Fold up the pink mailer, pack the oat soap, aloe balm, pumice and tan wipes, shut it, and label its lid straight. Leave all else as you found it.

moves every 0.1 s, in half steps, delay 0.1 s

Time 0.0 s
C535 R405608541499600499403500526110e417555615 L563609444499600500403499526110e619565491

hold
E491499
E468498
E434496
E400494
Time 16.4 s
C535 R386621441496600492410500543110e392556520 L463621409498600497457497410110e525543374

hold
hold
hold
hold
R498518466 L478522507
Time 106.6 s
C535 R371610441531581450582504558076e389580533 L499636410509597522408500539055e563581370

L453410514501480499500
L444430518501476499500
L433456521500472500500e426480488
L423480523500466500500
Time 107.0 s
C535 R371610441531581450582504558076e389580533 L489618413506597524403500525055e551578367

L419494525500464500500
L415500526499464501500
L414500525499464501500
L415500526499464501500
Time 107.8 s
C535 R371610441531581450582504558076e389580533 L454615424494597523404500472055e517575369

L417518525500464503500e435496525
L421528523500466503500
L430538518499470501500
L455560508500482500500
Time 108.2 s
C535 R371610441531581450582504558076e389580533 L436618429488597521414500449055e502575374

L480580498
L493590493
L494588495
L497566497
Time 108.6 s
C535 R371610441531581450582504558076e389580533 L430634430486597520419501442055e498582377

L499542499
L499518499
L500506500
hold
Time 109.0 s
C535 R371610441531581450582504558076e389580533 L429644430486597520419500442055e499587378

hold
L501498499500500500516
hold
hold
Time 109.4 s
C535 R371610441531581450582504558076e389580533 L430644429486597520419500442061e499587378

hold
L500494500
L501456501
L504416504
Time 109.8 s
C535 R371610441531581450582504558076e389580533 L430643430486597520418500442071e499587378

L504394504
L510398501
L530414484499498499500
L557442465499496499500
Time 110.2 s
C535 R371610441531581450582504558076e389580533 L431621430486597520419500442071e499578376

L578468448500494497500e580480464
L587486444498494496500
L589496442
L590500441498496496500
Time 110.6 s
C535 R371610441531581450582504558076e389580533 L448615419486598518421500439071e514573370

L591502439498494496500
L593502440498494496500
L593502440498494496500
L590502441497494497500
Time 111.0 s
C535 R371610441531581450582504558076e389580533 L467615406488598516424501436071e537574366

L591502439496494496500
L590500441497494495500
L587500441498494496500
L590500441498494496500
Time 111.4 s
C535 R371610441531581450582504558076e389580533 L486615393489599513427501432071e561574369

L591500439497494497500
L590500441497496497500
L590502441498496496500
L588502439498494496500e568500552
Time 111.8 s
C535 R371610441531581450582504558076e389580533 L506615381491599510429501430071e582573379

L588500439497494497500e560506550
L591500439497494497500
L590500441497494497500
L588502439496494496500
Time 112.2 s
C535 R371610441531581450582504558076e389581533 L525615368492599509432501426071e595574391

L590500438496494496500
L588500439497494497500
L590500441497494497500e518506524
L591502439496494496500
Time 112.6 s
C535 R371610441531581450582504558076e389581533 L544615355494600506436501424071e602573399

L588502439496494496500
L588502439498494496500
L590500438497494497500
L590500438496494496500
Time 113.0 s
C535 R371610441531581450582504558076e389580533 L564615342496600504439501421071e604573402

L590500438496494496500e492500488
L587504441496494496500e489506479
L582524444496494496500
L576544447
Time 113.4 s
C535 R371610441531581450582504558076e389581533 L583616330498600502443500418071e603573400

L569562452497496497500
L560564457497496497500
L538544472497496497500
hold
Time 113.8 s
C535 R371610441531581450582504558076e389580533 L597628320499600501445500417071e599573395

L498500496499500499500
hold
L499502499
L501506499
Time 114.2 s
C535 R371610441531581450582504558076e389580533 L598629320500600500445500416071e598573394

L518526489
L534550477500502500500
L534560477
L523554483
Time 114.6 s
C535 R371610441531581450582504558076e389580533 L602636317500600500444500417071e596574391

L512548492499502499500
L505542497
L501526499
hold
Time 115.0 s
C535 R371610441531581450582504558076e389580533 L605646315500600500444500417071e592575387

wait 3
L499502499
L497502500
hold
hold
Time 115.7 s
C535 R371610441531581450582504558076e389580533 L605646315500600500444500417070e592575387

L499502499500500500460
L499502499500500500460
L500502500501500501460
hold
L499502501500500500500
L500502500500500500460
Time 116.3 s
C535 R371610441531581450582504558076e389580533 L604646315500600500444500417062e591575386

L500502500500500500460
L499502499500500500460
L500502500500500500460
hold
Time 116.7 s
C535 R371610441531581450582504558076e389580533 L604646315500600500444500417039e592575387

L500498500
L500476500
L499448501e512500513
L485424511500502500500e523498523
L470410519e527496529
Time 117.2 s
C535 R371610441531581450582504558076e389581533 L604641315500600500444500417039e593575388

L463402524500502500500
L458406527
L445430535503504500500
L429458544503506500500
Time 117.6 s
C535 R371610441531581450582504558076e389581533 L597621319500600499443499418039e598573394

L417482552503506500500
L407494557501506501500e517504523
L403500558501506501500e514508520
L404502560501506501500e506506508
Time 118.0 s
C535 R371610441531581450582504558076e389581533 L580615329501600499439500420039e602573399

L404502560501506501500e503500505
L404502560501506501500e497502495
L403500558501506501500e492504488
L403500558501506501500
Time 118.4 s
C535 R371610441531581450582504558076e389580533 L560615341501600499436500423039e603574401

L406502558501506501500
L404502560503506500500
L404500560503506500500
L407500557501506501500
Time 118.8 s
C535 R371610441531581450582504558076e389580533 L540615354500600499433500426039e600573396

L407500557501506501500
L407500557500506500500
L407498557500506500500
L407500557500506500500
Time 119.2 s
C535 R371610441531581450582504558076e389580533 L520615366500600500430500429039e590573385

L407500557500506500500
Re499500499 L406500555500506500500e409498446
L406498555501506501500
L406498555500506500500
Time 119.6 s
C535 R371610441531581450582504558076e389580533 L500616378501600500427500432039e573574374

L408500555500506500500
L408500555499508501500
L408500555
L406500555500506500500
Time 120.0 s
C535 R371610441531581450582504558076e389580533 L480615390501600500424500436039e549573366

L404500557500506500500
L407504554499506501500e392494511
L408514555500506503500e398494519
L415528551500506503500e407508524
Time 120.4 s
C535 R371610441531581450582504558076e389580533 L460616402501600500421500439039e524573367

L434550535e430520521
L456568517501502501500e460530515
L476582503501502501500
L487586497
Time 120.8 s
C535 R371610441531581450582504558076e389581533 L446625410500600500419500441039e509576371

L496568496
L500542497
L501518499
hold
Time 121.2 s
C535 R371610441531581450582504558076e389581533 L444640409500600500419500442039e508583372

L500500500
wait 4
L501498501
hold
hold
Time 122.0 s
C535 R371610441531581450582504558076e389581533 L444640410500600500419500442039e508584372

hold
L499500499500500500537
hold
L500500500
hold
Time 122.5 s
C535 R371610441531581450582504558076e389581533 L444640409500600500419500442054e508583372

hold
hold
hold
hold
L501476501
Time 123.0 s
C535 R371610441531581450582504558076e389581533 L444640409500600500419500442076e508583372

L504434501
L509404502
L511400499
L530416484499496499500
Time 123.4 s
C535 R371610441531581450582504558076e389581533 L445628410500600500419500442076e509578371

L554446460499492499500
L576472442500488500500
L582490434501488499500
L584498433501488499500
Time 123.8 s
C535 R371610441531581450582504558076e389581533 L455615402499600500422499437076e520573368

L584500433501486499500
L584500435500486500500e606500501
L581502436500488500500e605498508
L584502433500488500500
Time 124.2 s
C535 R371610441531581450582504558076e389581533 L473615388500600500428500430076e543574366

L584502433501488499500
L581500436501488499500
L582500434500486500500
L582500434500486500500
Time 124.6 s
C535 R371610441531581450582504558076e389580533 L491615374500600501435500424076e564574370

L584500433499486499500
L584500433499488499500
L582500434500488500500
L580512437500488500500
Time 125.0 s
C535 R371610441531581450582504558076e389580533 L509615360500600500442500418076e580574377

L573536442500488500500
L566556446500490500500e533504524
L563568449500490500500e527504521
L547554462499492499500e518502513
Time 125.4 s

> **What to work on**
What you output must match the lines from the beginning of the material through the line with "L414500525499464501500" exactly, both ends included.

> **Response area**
Fold up the pink mailer, pack the oat soap, aloe balm, pumice and tan wipes, shut it, and label its lid straight. Leave all else as you found it.

moves every 0.1 s, in half steps, delay 0.1 s

Time 0.0 s
C535 R405608541499600499403500526110e417555615 L563609444499600500403499526110e619565491

hold
E491499
E468498
E434496
E400494
Time 16.4 s
C535 R386621441496600492410500543110e392556520 L463621409498600497457497410110e525543374

hold
hold
hold
hold
R498518466 L478522507
Time 106.6 s
C535 R371610441531581450582504558076e389580533 L499636410509597522408500539055e563581370

L453410514501480499500
L444430518501476499500
L433456521500472500500e426480488
L423480523500466500500
Time 107.0 s
C535 R371610441531581450582504558076e389580533 L489618413506597524403500525055e551578367

L419494525500464500500
L415500526499464501500
L414500525499464501500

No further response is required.